Artificial intelligence (AI) utilization has been accelerating rapidly for more than 10 years, as decreases in memory, storage and computation cost have made an increasing number of applications cost-effective. The technique of deep learning has emerged as the most useful. Large public websites such as Facebook (Nasdaq: FB) and Amazon (Nasdaq: AMZN), with enormous stores of data on user behavior and a clear benefit from influencing user behavior, were among the earliest adopters and continue to expand such techniques. Publicly visible applications include speech recognition, natural language processing and image recognition. Other high-value applications include network threat detection, credit fraud detection and pharmaceutical research.

Deep learning techniques are based on neural networks, inspired by animal brain structure. Neural networks perform successive computations on large amounts of data. Each iteration operates on the results of the prior computation, which is why the process is called “deep.” Deep learning relies on large amounts computation. In fact, deep learning techniques are well known; the recent growth is driven by decreasing costs of data acquisition, data transmission, data storage and computation. The new processors all aim to lower the cost of computation.

The new chips are less costly than CPUs for running deep learning workloads

Each computation is limited and tends to require relatively low precision, necessitating fewer bits than found in typical CPU operations. Deep learning computations are mostly tensor operations — predominantly matrix multiplication — and parallel tensor processing is the heart of many specialized AI chips. Traditional CPUs are relatively inefficient in carrying out this kind of processing. They cannot process many operations at the same time, and they deliver precision and capacity for complex computations that are not needed.

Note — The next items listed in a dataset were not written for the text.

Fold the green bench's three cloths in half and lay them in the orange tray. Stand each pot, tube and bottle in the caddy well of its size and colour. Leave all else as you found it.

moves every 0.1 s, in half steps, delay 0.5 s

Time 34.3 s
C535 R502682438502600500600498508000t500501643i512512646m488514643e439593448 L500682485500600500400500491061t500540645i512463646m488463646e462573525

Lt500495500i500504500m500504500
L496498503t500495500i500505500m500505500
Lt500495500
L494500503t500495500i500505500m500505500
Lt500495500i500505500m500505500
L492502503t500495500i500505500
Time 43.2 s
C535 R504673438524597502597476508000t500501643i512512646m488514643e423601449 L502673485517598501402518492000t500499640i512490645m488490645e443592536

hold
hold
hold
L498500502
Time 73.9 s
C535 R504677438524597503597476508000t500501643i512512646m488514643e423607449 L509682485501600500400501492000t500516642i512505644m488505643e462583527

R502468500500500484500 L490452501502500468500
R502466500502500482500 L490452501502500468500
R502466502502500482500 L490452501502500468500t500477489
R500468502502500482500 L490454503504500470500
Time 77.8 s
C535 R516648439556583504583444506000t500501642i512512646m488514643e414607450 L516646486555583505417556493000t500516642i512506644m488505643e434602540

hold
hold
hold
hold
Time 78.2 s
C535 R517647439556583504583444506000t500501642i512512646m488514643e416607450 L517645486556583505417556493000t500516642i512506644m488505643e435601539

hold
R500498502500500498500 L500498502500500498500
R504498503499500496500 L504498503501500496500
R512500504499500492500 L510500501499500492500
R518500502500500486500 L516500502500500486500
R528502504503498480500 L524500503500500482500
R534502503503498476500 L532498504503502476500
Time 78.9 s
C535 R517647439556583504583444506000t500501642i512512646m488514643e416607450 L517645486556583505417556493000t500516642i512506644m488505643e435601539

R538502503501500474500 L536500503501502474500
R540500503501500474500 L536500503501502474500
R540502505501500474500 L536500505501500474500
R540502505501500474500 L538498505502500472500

Nvidia (Nasdaq: NVDA) GPUs led the wave of new processors. In 2012, Google announced that its Google Brain deep learning project to recognize images of cats was powered by Nvidia GPUs, resulting in a hundredfold improvement in performance over conventional CPUs. With this kind of endorsement and with the widespread acceptance of the importance of deep learning, many companies, large and small, are following the money and investing in new types of processors. It is not certain that the GPU will be a long-term winner; successful applications of FPGAs and TPUs are plentiful.